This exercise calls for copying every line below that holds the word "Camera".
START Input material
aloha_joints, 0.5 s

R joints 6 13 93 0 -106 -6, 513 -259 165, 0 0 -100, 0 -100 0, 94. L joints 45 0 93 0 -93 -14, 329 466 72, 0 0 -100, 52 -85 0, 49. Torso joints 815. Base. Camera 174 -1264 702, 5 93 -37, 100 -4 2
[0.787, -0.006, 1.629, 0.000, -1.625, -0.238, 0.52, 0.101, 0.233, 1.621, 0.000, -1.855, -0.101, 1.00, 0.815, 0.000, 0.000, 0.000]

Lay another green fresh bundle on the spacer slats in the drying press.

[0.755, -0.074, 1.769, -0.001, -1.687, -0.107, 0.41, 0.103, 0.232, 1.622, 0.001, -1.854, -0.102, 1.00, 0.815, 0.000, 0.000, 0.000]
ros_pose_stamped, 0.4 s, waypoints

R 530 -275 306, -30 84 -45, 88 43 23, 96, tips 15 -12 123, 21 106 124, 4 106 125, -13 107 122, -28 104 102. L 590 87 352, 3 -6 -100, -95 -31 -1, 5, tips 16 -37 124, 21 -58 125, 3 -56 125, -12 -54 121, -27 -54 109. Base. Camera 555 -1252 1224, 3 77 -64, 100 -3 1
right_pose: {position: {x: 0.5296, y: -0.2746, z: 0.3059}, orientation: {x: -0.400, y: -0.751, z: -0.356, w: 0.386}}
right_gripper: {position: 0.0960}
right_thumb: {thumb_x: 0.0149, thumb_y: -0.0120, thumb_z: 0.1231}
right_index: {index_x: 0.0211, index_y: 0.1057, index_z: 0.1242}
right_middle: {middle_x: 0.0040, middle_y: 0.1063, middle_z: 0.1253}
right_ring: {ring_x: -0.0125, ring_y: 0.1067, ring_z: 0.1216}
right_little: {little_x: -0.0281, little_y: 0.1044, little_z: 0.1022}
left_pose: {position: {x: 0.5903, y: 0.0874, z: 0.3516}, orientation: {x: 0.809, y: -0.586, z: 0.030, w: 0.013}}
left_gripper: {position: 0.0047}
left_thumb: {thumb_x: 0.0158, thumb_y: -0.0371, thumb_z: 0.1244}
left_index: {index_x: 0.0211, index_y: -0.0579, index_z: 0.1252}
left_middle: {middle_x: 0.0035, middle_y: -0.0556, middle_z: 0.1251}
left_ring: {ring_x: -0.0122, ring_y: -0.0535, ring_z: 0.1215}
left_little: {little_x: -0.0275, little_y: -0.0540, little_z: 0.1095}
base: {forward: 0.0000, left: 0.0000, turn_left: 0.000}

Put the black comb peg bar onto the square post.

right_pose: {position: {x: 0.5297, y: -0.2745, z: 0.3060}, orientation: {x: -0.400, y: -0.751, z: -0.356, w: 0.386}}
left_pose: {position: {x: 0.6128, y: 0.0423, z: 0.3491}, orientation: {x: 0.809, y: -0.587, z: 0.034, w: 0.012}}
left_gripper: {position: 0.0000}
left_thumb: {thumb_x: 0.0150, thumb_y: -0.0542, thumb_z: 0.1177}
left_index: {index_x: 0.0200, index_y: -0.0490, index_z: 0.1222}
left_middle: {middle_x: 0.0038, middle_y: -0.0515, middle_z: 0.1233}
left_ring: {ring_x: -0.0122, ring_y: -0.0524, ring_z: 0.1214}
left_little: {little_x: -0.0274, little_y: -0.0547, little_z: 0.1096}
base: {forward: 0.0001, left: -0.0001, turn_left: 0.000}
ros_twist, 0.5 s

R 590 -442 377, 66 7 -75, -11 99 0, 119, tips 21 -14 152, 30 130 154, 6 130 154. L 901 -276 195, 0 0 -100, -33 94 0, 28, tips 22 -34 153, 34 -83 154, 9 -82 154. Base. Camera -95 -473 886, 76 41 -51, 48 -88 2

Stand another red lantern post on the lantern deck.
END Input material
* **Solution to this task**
R joints 6 13 93 0 -106 -6, 513 -259 165, 0 0 -100, 0 -100 0, 94. L joints 45 0 93 0 -93 -14, 329 466 72, 0 0 -100, 52 -85 0, 49. Torso joints 815. Base. Camera 174 -1264 702, 5 93 -37, 100 -4 2
R 530 -275 306, -30 84 -45, 88 43 23, 96, tips 15 -12 123, 21 106 124, 4 106 125, -13 107 122, -28 104 102. L 590 87 352, 3 -6 -100, -95 -31 -1, 5, tips 16 -37 124, 21 -58 125, 3 -56 125, -12 -54 121, -27 -54 109. Base. Camera 555 -1252 1224, 3 77 -64, 100 -3 1
R 590 -442 377, 66 7 -75, -11 99 0, 119, tips 21 -14 152, 30 130 154, 6 130 154. L 901 -276 195, 0 0 -100, -33 94 0, 28, tips 22 -34 153, 34 -83 154, 9 -82 154. Base. Camera -95 -473 886, 76 41 -51, 48 -88 2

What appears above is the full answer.